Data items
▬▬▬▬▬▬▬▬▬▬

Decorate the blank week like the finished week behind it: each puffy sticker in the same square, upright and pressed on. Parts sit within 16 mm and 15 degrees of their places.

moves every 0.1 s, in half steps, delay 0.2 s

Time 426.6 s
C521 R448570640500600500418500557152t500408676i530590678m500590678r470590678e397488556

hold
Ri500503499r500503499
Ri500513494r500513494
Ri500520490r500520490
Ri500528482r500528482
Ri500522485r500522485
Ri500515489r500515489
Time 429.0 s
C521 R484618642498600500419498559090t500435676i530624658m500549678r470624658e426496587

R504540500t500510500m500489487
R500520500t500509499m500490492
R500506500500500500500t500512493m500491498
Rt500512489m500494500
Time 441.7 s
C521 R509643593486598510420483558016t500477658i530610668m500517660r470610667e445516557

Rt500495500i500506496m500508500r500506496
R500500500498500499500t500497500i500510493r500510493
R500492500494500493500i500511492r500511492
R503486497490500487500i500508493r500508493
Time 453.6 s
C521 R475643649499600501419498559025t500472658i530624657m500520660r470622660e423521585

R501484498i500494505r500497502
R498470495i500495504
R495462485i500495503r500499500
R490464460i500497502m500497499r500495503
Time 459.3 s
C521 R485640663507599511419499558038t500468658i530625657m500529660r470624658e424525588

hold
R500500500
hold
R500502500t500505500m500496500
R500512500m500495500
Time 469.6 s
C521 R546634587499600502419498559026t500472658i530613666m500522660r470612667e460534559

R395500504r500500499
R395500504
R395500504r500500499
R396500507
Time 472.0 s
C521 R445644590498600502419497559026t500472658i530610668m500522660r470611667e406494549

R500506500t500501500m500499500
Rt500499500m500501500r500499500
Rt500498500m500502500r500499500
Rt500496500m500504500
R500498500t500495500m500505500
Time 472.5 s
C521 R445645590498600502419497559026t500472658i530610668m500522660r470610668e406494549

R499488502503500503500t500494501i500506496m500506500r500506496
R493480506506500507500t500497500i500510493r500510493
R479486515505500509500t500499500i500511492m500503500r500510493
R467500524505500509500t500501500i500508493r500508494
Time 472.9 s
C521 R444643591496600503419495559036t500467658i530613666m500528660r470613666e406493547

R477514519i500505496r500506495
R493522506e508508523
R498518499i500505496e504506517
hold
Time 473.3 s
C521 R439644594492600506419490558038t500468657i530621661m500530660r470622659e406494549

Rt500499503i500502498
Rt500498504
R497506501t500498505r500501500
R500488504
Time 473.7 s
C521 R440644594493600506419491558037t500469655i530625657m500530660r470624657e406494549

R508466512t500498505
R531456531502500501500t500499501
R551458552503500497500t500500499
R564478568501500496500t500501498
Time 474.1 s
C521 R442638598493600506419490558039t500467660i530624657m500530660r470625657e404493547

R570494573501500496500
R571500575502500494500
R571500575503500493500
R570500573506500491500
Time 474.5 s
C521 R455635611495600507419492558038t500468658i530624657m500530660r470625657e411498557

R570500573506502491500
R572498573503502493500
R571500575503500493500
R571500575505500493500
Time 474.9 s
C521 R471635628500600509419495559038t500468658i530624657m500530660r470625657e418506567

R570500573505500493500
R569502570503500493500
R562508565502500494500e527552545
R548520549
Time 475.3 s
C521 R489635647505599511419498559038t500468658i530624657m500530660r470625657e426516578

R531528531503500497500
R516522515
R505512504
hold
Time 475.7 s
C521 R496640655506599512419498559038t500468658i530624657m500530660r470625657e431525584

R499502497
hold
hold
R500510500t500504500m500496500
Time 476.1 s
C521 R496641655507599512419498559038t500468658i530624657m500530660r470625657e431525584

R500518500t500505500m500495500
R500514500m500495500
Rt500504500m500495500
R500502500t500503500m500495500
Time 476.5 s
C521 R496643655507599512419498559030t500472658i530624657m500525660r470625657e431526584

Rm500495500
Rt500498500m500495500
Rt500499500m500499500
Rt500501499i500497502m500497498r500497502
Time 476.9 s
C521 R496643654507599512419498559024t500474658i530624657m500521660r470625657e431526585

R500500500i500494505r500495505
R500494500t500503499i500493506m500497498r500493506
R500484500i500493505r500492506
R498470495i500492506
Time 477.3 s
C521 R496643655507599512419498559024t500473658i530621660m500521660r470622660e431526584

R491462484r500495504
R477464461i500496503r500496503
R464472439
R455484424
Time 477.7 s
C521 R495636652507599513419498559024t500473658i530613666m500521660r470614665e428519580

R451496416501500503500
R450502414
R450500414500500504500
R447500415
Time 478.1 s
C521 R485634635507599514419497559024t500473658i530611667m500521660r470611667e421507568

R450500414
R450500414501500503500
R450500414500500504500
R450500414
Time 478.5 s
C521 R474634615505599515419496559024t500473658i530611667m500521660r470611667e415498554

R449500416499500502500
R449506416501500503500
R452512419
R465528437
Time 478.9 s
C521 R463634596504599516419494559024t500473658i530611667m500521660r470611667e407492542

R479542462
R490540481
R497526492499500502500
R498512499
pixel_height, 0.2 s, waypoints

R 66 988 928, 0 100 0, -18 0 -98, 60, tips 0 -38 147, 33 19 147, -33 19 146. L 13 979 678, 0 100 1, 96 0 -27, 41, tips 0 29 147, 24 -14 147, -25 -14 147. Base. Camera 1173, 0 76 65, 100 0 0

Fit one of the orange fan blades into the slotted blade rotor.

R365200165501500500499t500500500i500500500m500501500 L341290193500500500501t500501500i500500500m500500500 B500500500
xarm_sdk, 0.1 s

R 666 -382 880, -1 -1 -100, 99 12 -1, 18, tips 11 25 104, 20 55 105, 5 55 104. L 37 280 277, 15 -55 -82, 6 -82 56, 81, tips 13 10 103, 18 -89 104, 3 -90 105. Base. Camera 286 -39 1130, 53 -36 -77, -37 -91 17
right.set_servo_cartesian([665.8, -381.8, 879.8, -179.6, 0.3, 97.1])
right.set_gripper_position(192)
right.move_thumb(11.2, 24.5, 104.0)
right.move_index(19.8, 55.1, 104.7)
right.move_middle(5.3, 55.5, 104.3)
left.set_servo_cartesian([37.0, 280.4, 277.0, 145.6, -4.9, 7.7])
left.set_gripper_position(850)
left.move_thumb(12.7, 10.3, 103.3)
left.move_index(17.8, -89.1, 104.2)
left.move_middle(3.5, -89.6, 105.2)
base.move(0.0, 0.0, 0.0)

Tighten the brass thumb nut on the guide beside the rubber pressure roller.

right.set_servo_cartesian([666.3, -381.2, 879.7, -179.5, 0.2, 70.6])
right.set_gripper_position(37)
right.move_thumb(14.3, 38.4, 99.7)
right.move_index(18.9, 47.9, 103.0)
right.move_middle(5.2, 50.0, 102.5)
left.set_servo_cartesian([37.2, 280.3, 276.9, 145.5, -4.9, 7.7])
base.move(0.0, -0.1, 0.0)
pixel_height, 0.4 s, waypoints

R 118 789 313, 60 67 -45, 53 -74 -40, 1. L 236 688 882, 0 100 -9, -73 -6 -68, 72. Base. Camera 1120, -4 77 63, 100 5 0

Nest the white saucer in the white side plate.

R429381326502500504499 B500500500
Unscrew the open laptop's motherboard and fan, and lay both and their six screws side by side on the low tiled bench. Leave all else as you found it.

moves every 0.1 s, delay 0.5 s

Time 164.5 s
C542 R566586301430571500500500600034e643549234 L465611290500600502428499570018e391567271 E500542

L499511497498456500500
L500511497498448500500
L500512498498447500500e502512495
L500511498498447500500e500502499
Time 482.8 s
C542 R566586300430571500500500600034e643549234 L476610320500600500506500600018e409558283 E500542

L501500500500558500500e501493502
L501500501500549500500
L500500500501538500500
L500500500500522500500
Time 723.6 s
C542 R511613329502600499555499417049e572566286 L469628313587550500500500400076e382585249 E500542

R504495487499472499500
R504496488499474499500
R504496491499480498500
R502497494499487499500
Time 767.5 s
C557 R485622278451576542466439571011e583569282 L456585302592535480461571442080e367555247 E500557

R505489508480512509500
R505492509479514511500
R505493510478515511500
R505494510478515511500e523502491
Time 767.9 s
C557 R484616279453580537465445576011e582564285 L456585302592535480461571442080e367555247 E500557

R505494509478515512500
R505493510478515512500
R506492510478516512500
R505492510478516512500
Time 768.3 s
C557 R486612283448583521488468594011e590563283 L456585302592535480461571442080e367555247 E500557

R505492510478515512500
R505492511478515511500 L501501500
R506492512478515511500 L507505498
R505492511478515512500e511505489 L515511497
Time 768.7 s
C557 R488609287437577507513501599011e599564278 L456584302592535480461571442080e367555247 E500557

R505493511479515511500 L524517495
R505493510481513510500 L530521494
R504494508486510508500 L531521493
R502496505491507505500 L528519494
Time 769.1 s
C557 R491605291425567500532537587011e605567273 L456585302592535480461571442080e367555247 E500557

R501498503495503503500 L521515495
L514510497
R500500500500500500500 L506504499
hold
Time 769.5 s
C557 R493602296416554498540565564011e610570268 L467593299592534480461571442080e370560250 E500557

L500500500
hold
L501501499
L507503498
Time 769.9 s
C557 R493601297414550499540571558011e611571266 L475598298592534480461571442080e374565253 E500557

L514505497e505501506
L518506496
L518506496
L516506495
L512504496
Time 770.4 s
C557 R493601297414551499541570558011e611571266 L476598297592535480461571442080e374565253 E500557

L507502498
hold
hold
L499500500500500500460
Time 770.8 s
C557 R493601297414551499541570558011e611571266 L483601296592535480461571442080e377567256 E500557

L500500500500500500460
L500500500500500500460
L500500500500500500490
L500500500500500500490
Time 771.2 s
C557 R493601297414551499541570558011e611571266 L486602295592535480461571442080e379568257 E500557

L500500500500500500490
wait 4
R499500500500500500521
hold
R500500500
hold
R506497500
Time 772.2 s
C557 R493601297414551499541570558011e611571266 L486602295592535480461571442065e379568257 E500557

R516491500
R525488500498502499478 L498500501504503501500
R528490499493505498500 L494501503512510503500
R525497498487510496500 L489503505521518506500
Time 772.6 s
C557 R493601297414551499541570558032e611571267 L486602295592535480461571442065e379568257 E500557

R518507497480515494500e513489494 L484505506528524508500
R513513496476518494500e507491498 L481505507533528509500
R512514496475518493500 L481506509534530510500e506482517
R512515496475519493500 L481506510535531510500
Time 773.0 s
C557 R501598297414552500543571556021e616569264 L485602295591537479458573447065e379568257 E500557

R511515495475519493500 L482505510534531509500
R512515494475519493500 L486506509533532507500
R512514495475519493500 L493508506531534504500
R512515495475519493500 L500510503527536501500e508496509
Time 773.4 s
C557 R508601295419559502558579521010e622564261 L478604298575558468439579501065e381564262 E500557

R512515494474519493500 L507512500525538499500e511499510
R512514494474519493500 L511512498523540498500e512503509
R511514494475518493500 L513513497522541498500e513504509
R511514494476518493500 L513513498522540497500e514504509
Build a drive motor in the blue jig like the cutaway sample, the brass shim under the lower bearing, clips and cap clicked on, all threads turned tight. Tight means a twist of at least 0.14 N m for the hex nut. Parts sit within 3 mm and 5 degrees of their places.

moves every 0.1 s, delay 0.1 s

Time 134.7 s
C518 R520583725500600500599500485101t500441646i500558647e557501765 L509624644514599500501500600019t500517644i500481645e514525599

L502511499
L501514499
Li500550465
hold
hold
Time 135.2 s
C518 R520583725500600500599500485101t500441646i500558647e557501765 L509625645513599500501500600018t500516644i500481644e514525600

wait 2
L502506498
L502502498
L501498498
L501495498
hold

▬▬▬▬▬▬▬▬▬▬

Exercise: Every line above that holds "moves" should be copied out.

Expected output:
moves every 0.1 s, in half steps, delay 0.2 s
moves every 0.1 s, delay 0.5 s
moves every 0.1 s, delay 0.1 s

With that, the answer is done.